For a long time the socialist state scoffed at the idea of dealing with such imperialist institutions as the World Bank and the IMF, but Cuba under Raúl has toned down its rhetoric against the IFIs. A recent visit to Cuba by several World Bank economists – though in their personal capacities – was mentioned positively by several observers.

Everleny, who met officials from the Washington multilaterals visiting Havana, says: “The spirit is to try to initiate an exchange from a technical standpoint – information, publication, access for them to see what is happening in Cuba.”

Officially, the World Bank, the IMF and the IDB will not comment on anything concerning Cuba, but these informal gestures have been welcome – even on the part of the Cuban government. “There has to be a dialogue already, even though officially there has not been a proposal to join any of the IFIs,” says Everleny. “But at the same time – the state has not blocked it either.”
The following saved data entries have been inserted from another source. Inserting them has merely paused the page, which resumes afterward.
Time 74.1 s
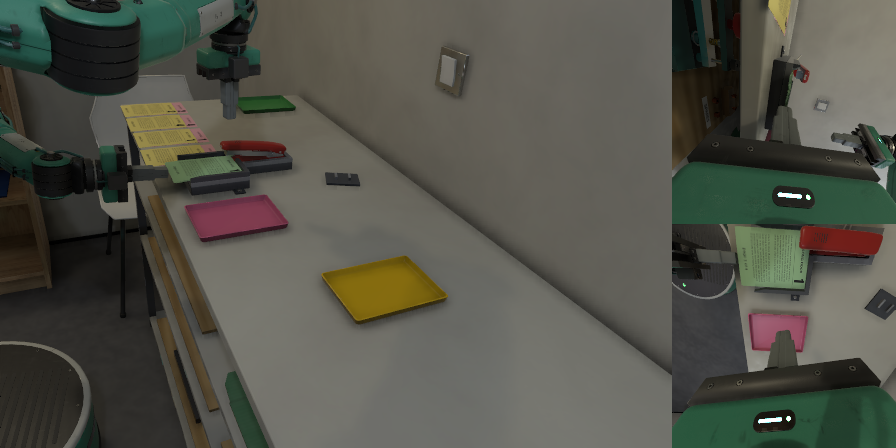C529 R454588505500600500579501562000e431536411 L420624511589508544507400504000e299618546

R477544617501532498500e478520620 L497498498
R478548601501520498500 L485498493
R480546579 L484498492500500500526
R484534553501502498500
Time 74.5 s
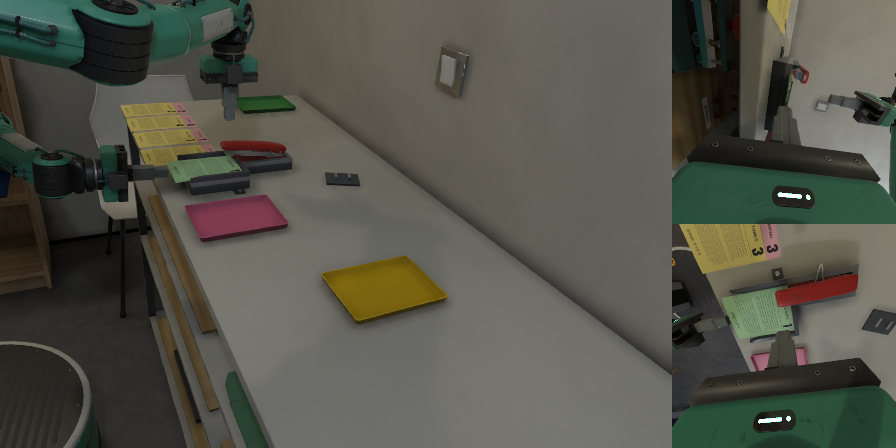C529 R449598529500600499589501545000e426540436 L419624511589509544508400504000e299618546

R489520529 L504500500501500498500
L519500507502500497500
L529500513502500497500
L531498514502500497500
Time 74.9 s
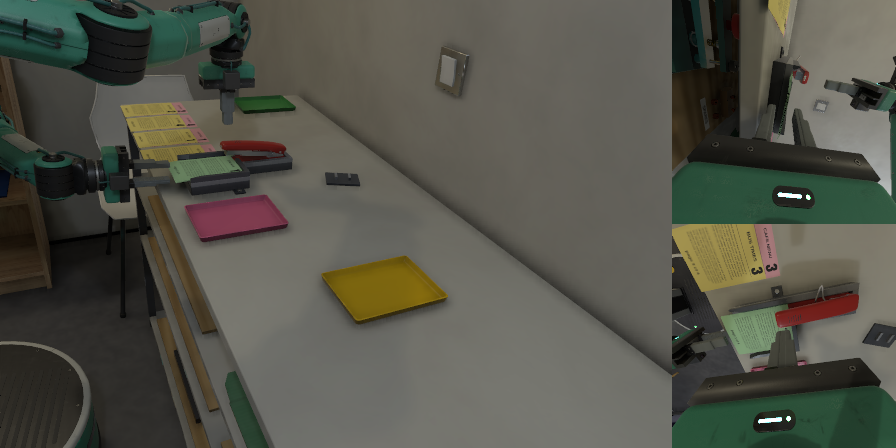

Peter Hakim, president emeritus of the Inter-American Dialogue, echoes the voices that would welcome more involvement by the IFIs in Cuba, even if just at the consultative level. “The World Bank and the IMF have very talented people who know a lot about developing economies; they could be very helpful,” he says, “and even more helpful if they could put some money behind the reform process.”
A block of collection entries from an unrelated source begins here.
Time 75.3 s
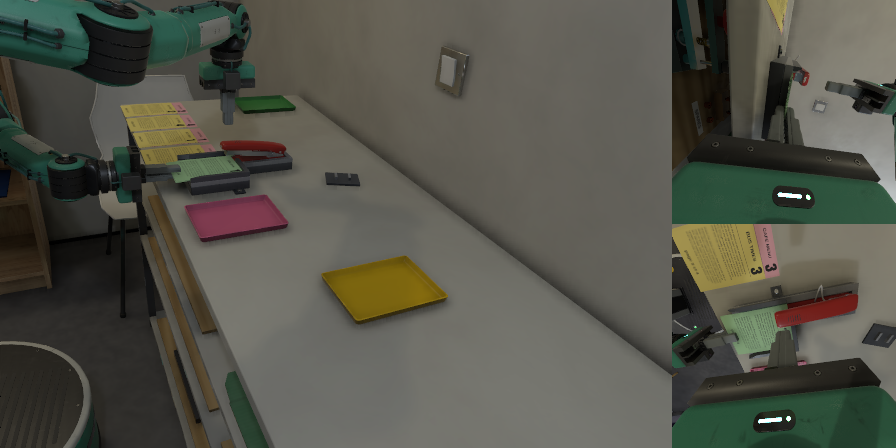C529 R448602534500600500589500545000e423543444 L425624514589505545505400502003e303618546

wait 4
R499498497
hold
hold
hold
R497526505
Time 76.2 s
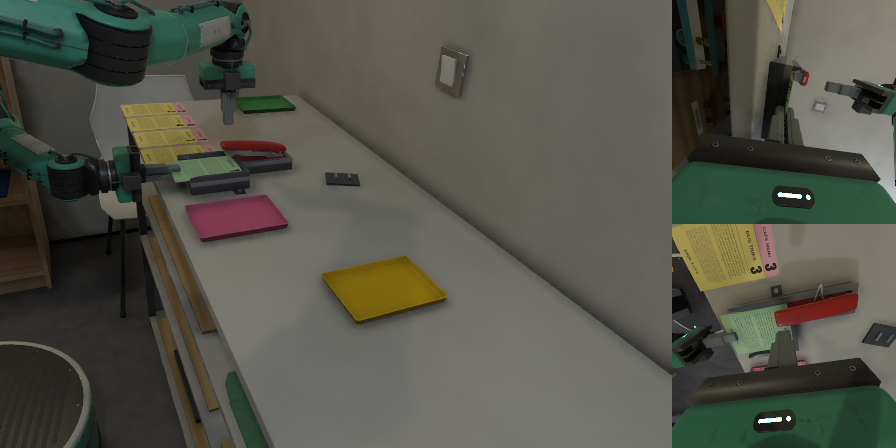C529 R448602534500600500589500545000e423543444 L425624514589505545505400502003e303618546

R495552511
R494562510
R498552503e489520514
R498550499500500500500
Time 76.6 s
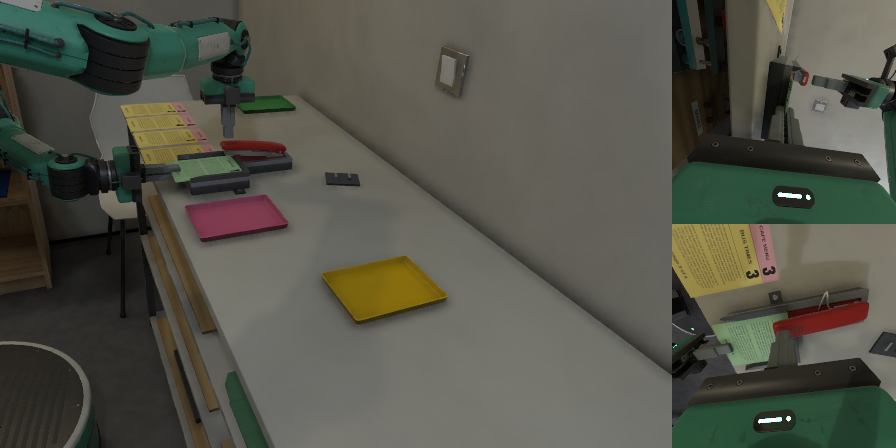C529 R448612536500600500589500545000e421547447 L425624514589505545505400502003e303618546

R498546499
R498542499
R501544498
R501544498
Linde, the ASCE economist who retired as deputy secretary of the IMF, agrees, but he sees little chance of any significant steps happening quickly. While it is doubtful that any steps towards openness will come from the Obama administration before the 2012 elections, he says: “The Cuban community in the US is becoming more open to a rapprochement with the Castro regime. This younger generation is more amenable to looking ahead rather than looking back to the past.”

But the fact remains that until the US – for whatever reason – demonstrates a willingness to engage with Cuba, there is little prospect for any international action that could do much to improve the lot of the Cuban people. Hakim calls this a “terrible mistake” that has effectively stopped the IFIs from meaningfully approaching Cuba.
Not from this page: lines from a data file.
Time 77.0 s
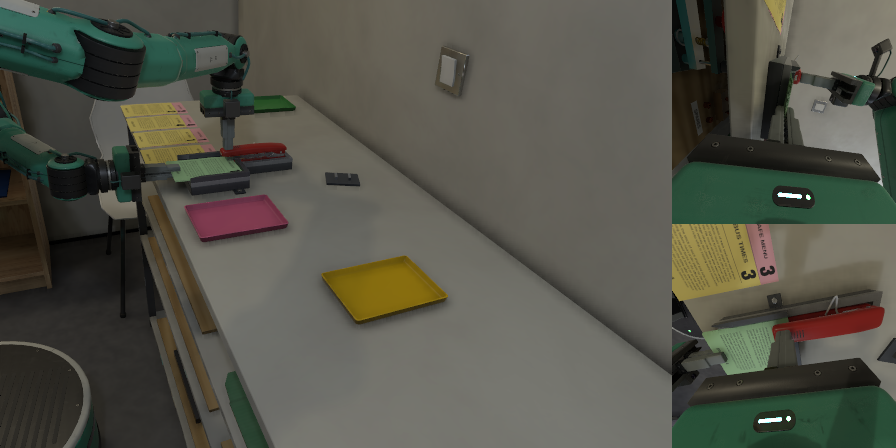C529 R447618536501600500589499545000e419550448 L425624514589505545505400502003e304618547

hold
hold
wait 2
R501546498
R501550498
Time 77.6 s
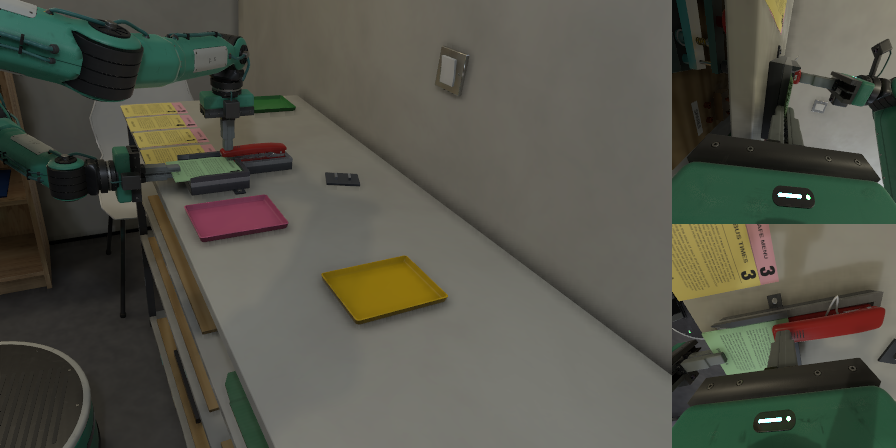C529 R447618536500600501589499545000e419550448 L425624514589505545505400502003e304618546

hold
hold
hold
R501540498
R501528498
One good chance for openness to a dialogue in recognition of Cuba’s reforms should be the Summit of the Americas in April. Despite its lack of participation in the OAS (Organization of American States), Cuba has signalled its willingness to participate in the summit if invited, a position backed by the ALBA (Bolivarian Alliance for the Americas) countries. This is seen by some as a good opportunity for the US and Cuba to greet a new era where the two can sit at the same table.

Uninspiringly, US hardliners such as chairman of the House Foreign Affairs Committee Ileana Ros-Lehtinen are vehemently opposed to Cuba’s presence at the Colombia Summit: “Allowing the Cuban tyranny to participate would fly in the face of everything the Charter and the OAS is supposed to stand for,” she says.

The isolationist stance has fewer and fewer supporters outside a narrowing cluster of Miami Cubans. The overwhelming majority of non-political observers say the US should recognize the steps taken by Cuba and help push them along. It is 2012, not 1962, after all.